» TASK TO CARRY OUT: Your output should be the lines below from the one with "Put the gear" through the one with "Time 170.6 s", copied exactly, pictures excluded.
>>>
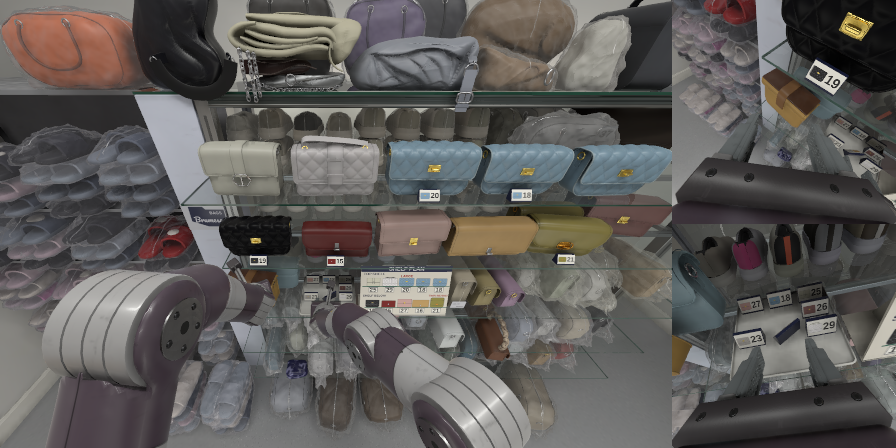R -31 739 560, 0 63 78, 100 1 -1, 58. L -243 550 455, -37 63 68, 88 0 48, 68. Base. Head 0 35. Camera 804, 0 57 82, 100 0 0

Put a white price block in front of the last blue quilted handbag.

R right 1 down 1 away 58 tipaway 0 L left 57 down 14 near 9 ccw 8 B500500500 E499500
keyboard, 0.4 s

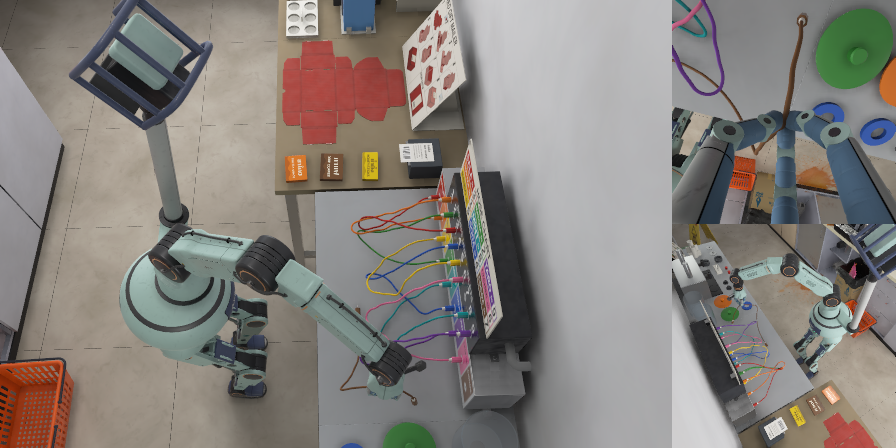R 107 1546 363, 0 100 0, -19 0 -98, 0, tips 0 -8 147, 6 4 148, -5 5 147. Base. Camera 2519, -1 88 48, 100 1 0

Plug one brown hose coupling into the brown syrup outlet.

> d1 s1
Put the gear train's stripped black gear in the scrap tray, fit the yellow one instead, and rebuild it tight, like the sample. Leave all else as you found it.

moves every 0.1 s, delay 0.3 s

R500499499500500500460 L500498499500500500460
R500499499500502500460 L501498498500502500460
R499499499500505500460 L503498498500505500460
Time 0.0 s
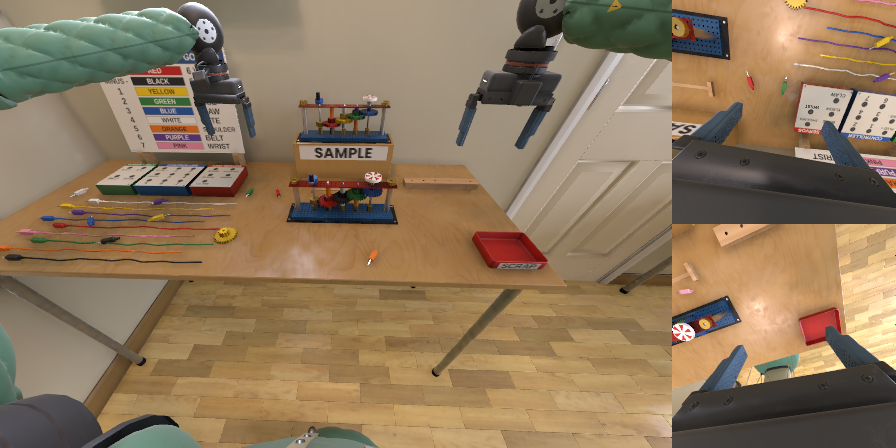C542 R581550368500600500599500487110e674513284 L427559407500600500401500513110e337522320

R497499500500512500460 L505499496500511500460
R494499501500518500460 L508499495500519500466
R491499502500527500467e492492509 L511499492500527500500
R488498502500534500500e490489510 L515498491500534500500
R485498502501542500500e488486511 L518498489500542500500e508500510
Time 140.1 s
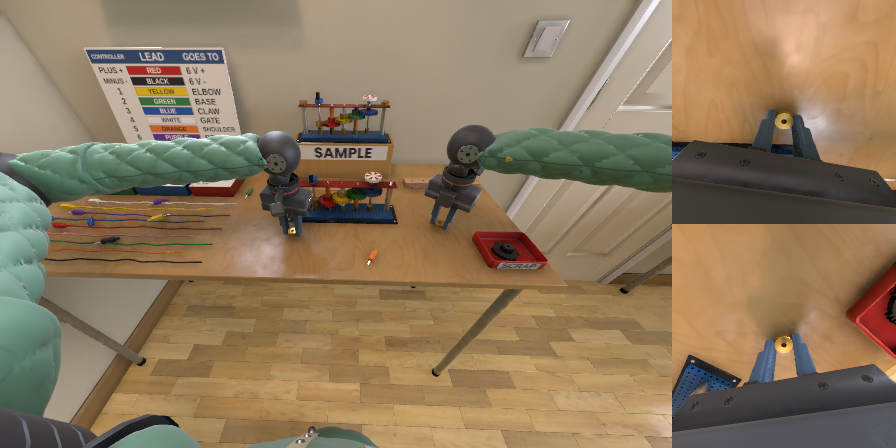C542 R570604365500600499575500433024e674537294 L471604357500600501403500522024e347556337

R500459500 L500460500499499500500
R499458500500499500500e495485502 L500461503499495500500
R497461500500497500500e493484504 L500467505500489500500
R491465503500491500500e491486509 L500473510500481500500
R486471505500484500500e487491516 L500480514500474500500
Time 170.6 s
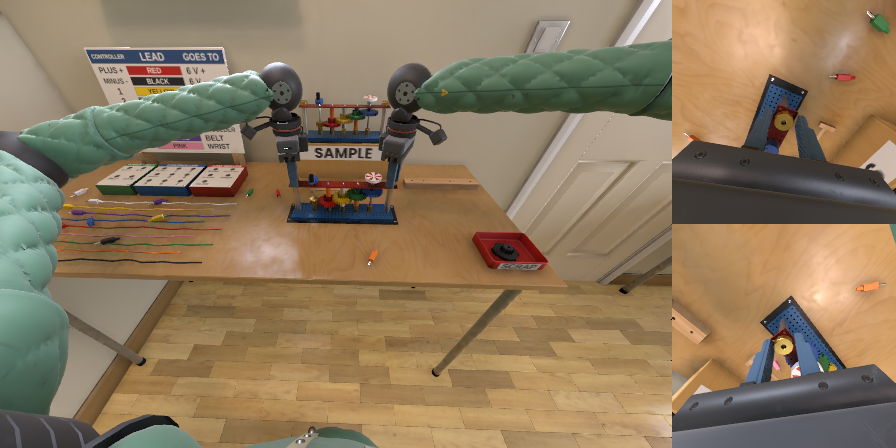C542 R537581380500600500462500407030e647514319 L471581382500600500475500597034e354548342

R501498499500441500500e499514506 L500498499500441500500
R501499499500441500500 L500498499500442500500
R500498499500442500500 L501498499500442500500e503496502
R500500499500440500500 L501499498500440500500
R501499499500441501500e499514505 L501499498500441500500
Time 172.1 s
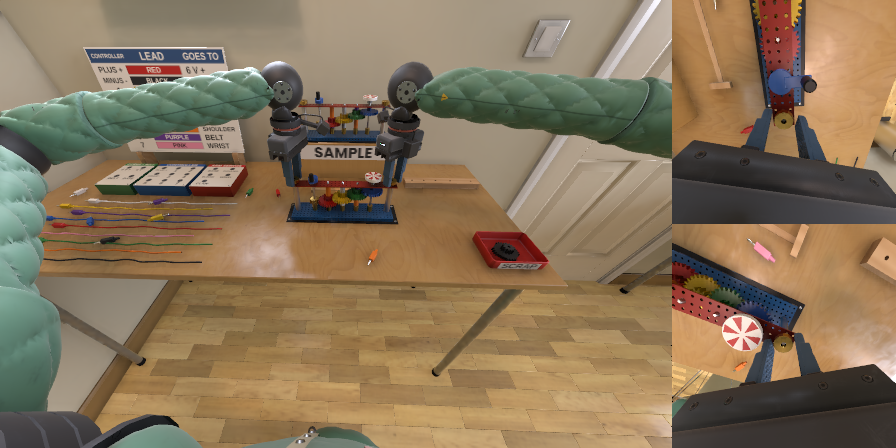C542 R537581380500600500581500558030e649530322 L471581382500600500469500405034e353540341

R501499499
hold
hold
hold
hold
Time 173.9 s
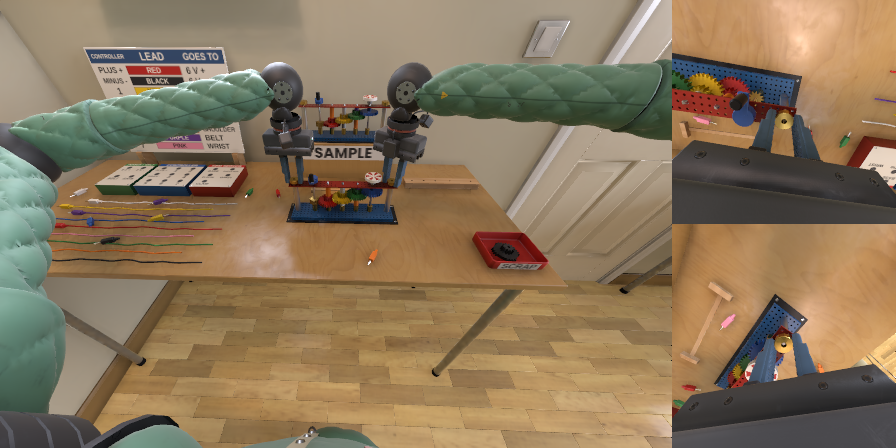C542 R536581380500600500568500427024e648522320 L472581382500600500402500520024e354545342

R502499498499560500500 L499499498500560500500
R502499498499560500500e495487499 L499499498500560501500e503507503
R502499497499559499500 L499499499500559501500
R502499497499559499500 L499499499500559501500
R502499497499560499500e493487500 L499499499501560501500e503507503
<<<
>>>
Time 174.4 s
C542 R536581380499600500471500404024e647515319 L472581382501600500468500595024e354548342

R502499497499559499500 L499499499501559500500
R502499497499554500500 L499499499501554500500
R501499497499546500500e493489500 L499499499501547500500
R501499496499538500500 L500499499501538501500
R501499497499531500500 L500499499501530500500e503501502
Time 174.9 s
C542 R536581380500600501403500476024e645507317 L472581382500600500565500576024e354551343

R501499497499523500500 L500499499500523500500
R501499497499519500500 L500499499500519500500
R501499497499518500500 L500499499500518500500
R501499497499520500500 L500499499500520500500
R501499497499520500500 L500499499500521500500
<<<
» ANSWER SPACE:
Put the gear train's stripped black gear in the scrap tray, fit the yellow one instead, and rebuild it tight, like the sample. Leave all else as you found it.

moves every 0.1 s, delay 0.3 s

R500499499500500500460 L500498499500500500460
R500499499500502500460 L501498498500502500460
R499499499500505500460 L503498498500505500460
Time 0.0 s
C542 R581550368500600500599500487110e674513284 L427559407500600500401500513110e337522320

R497499500500512500460 L505499496500511500460
R494499501500518500460 L508499495500519500466
R491499502500527500467e492492509 L511499492500527500500
R488498502500534500500e490489510 L515498491500534500500
R485498502501542500500e488486511 L518498489500542500500e508500510
Time 140.1 s
C542 R570604365500600499575500433024e674537294 L471604357500600501403500522024e347556337

R500459500 L500460500499499500500
R499458500500499500500e495485502 L500461503499495500500
R497461500500497500500e493484504 L500467505500489500500
R491465503500491500500e491486509 L500473510500481500500
R486471505500484500500e487491516 L500480514500474500500
Time 170.6 s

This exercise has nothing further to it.